It follows from the definition of :math:`\xi_t` that
:math:`E[z_t] = \partial_w h_t`. Whenever :math:`\xi_t = 0` the
expansion terminates at that point. This leads to a weighted sum of
sequences of varying lengths where long sequences are rare but
appropriately overweighted. :cite:`Tallec.Ollivier.2017` proposed this
in their paper. Unfortunately, while appealing in theory, the model does
not work much better than simple truncation, most likely due to a number
of factors. First, the effect of an observation after a number of
backpropagation steps into the past is quite sufficient to capture
dependencies in practice. Second, the increased variance counteracts the
fact that the gradient is more accurate. Third, we actually *want*
models that have only a short range of interaction. Hence, BPTT has a
slight regularizing effect which can be desirable.
.. _fig_truncated_bptt:
.. figure:: ../img/truncated-bptt.svg
From top to bottom: randomized BPTT, regularly truncated BPTT and
full BPTT
:numref:`fig_truncated_bptt` illustrates the three cases when
analyzing the first few words of *The Time Machine*: \* The first row is
the randomized truncation which partitions the text into segments of
varying length. \* The second row is the regular truncated BPTT which
breaks it into sequences of the same length. \* The third row is the
full BPTT that leads to a computationally infeasible expression.
The Computational Graph
-----------------------
In order to visualize the dependencies between model variables and
parameters during computation in a recurrent neural network, we can draw
a computational graph for the model, as shown in
:numref:`fig_rnn_bptt`. For example, the computation of the hidden
states of timestep 3, :math:`\mathbf{h}_3`, depends on the model
parameters :math:`\mathbf{W}_{hx}` and :math:`\mathbf{W}_{hh}`, the
hidden state of the last timestep :math:`\mathbf{h}_2`, and the input of
the current timestep :math:`\mathbf{x}_3`.
.. _fig_rnn_bptt:
.. figure:: ../img/rnn-bptt.svg
Computational dependencies for a recurrent neural network model with
three timesteps. Boxes represent variables (not shaded) or parameters
(shaded) and circles represent operators.
BPTT in Detail
--------------
After discussing the general principle, let’s discuss BPTT in detail. By
decomposing :math:`\mathbf{W}` into different sets of weight matrices
(:math:`\mathbf{W}_{hx}, \mathbf{W}_{hh}` and :math:`\mathbf{W}_{oh}`),
we will get a simple linear latent variable model:
.. math::
\mathbf{h}_t = \mathbf{W}_{hx} \mathbf{x}_t + \mathbf{W}_{hh} \mathbf{h}_{t-1} \text{ and }
\mathbf{o}_t = \mathbf{W}_{oh} \mathbf{h}_t.
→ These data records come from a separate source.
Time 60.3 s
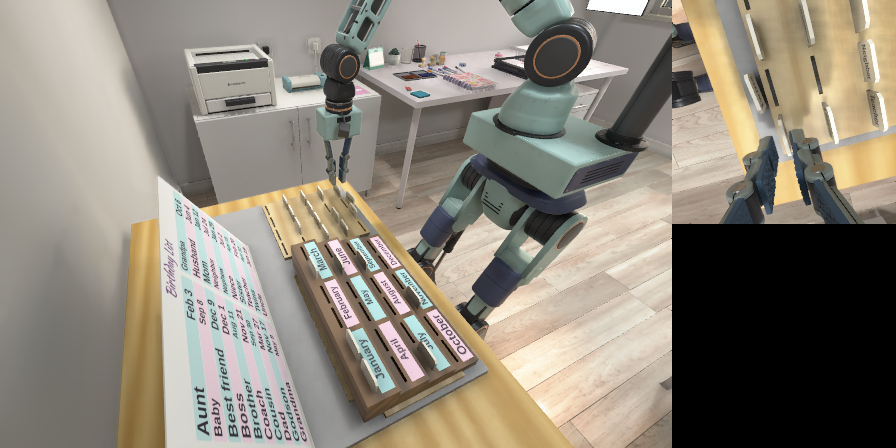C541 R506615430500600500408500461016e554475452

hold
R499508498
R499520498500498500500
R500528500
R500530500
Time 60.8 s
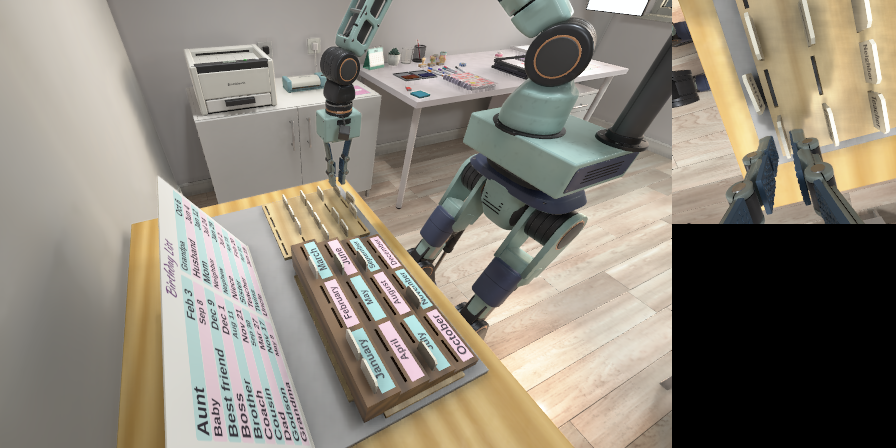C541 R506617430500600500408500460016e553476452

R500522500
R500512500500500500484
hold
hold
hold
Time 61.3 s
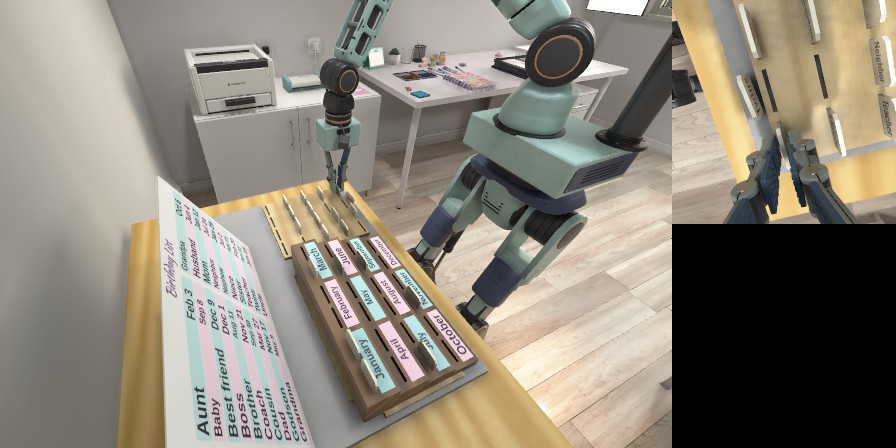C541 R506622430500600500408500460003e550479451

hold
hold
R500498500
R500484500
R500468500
Following the discussion in :numref:`sec_backprop`, we compute the
gradients :math:`\frac{\partial L}{\partial \mathbf{W}_{hx}}`,
:math:`\frac{\partial L}{\partial \mathbf{W}_{hh}}`,
:math:`\frac{\partial L}{\partial \mathbf{W}_{oh}}` for
.. math:: L(\mathbf{x}, \mathbf{y}, \mathbf{W}) = \sum_{t=1}^T l(\mathbf{o}_t, y_t),
where :math:`l(\cdot)` denotes the chosen loss function. Taking the
derivatives with respect to :math:`W_{oh}` is fairly straightforward and
we obtain
.. math::
\partial_{\mathbf{W}_{oh}} L = \sum_{t=1}^T \mathrm{prod}
\left(\partial_{\mathbf{o}_t} l(\mathbf{o}_t, y_t), \mathbf{h}_t\right),
where :math:`\mathrm{prod} (\cdot)` indicates the product of two or more
matrices.
The dependency on :math:`\mathbf{W}_{hx}` and :math:`\mathbf{W}_{hh}` is
a bit more tricky since it involves a chain of derivatives. We begin
with
.. math::
\begin{aligned}
\partial_{\mathbf{W}_{hh}} L & = \sum_{t=1}^T \mathrm{prod}
\left(\partial_{\mathbf{o}_t} l(\mathbf{o}_t, y_t), \mathbf{W}_{oh}, \partial_{\mathbf{W}_{hh}} \mathbf{h}_t\right), \\
\partial_{\mathbf{W}_{hx}} L & = \sum_{t=1}^T \mathrm{prod}
\left(\partial_{\mathbf{o}_t} l(\mathbf{o}_t, y_t), \mathbf{W}_{oh}, \partial_{\mathbf{W}_{hx}} \mathbf{h}_t\right).
\end{aligned}
After all, hidden states depend on each other and on past inputs. The
key quantity is how past hidden states affect future hidden states.
.. math::
\partial_{\mathbf{h}_t} \mathbf{h}_{t+1} = \mathbf{W}_{hh}^\top
\text{ and thus }
\partial_{\mathbf{h}_t} \mathbf{h}_T = \left(\mathbf{W}_{hh}^\top\right)^{T-t}.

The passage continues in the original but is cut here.